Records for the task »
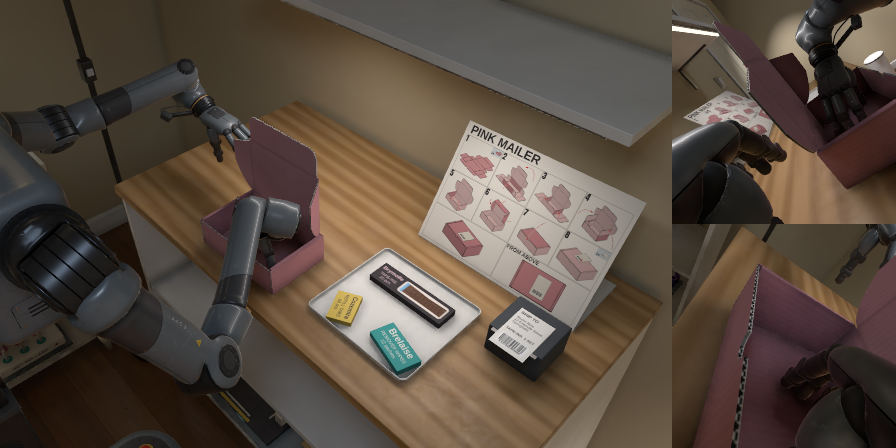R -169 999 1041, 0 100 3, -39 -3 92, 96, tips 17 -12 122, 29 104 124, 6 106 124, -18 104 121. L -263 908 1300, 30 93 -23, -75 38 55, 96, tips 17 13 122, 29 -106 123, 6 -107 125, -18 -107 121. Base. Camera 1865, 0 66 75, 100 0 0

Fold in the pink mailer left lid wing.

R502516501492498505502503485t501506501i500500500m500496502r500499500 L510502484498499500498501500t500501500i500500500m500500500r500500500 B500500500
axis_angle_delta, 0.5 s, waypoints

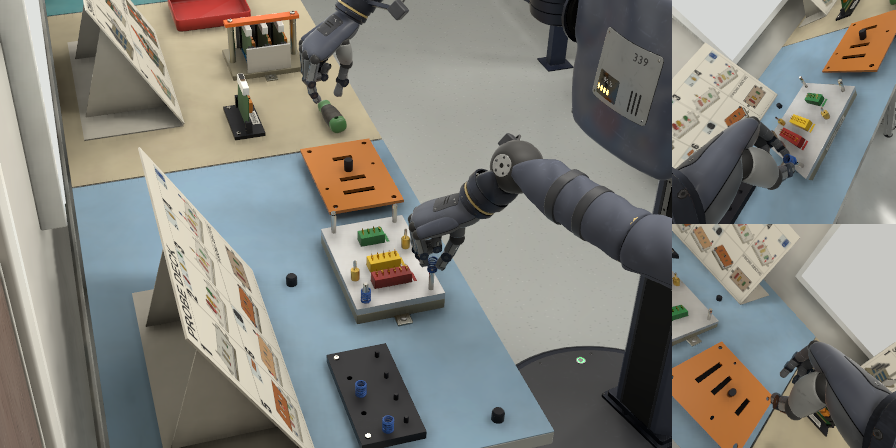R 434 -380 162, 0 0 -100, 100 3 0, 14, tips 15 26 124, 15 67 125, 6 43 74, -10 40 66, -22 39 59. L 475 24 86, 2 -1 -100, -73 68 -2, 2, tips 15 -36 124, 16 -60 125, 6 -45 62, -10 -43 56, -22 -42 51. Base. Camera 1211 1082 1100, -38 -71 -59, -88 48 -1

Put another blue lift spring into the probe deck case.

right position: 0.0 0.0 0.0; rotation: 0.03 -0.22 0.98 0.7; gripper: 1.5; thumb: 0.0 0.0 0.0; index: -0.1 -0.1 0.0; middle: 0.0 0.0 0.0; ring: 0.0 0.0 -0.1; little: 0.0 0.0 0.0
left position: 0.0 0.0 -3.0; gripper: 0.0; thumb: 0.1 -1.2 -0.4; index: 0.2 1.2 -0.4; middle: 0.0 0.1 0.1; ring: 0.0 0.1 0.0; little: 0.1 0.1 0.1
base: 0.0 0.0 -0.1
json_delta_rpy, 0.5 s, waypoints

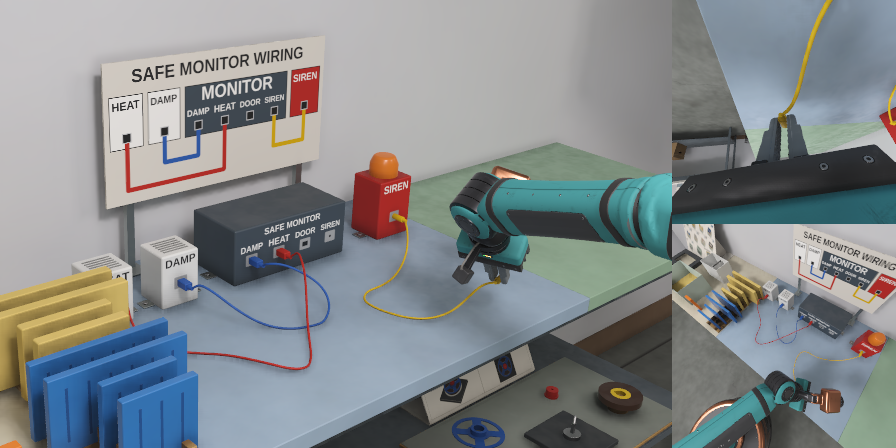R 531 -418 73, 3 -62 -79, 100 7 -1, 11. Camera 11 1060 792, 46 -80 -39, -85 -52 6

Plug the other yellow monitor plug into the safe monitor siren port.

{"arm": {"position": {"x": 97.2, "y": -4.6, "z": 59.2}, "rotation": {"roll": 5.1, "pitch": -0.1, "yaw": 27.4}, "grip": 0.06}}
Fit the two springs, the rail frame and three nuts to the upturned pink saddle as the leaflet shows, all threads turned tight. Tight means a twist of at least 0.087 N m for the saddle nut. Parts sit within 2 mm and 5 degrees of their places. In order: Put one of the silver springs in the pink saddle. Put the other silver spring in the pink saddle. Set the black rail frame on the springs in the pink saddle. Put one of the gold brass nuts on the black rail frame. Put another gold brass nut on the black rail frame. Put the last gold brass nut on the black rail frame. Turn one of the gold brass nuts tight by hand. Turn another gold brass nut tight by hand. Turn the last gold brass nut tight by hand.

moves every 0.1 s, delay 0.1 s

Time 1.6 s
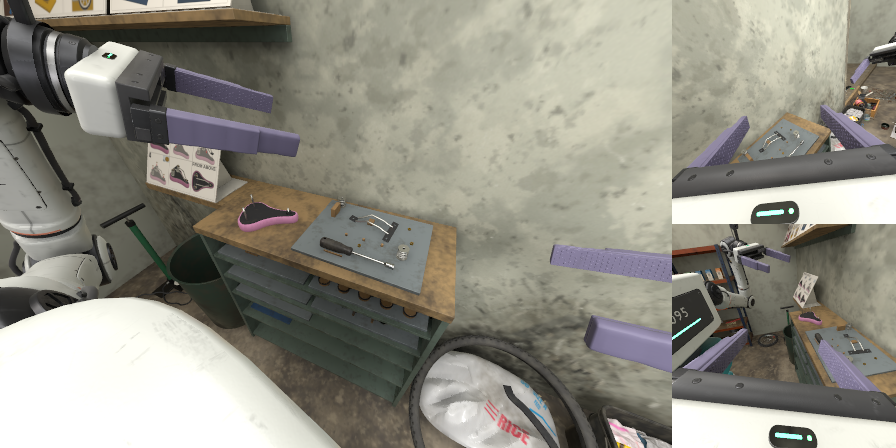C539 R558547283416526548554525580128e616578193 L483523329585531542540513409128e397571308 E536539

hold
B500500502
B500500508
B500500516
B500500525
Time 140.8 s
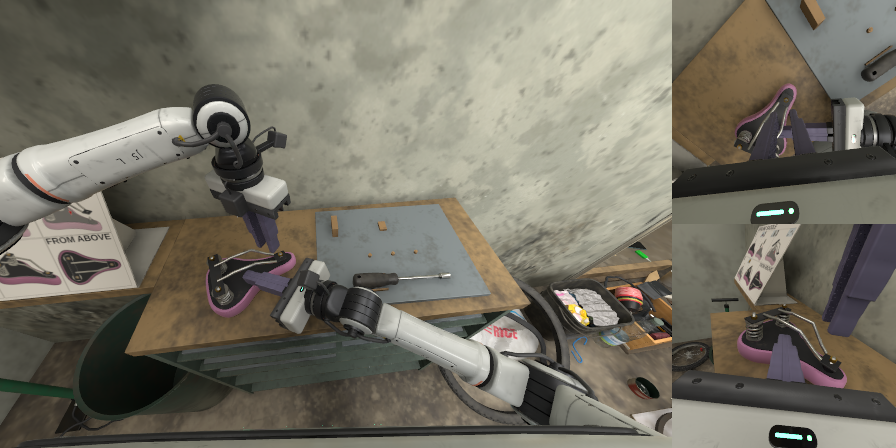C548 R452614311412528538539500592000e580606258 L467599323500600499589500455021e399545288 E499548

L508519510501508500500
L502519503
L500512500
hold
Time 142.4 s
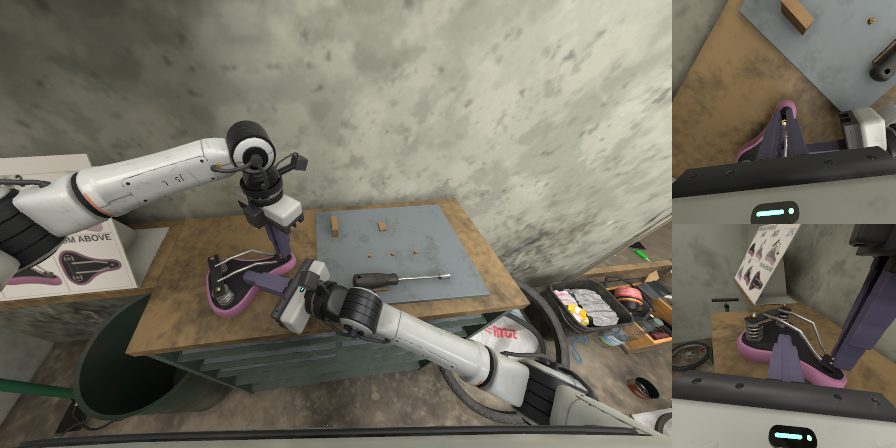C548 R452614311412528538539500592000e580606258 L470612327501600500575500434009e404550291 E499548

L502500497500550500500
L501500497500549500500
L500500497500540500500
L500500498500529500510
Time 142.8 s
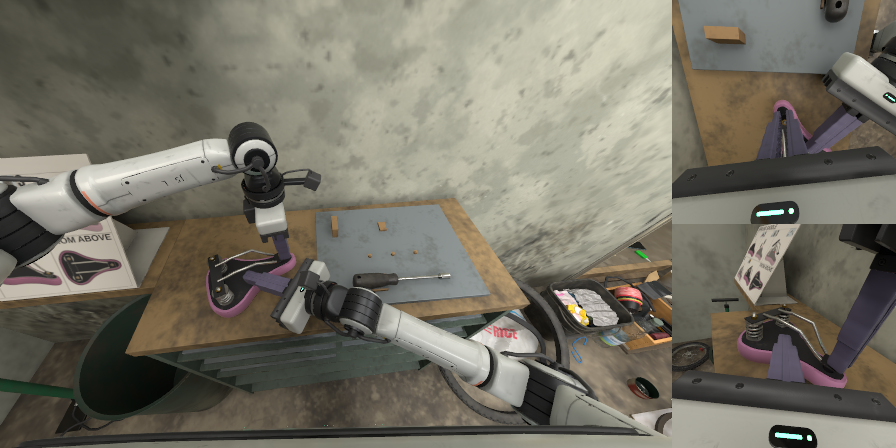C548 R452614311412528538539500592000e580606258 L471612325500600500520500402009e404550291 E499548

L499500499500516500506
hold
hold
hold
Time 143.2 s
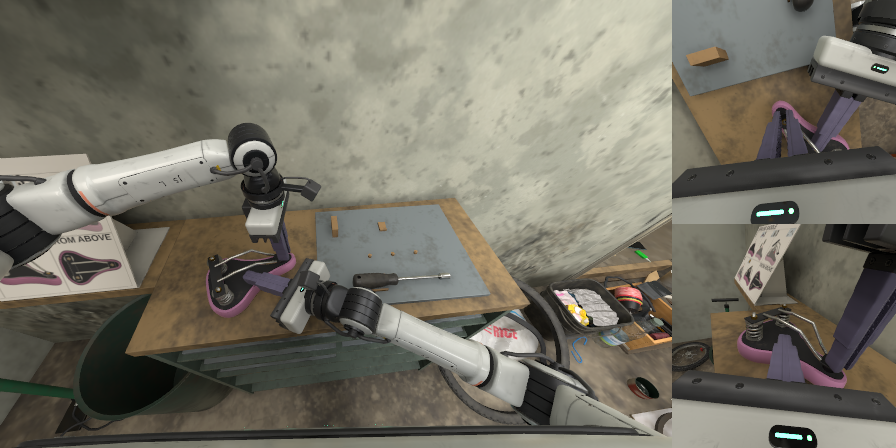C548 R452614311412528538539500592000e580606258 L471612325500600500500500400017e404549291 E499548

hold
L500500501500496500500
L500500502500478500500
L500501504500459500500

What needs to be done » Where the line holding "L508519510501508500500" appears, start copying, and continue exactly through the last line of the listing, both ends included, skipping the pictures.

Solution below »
L508519510501508500500
L502519503
L500512500
hold
Time 142.4 s
C548 R452614311412528538539500592000e580606258 L470612327501600500575500434009e404550291 E499548

L502500497500550500500
L501500497500549500500
L500500497500540500500
L500500498500529500510
Time 142.8 s
C548 R452614311412528538539500592000e580606258 L471612325500600500520500402009e404550291 E499548

L499500499500516500506
hold
hold
hold
Time 143.2 s
C548 R452614311412528538539500592000e580606258 L471612325500600500500500400017e404549291 E499548

hold
L500500501500496500500
L500500502500478500500
L500501504500459500500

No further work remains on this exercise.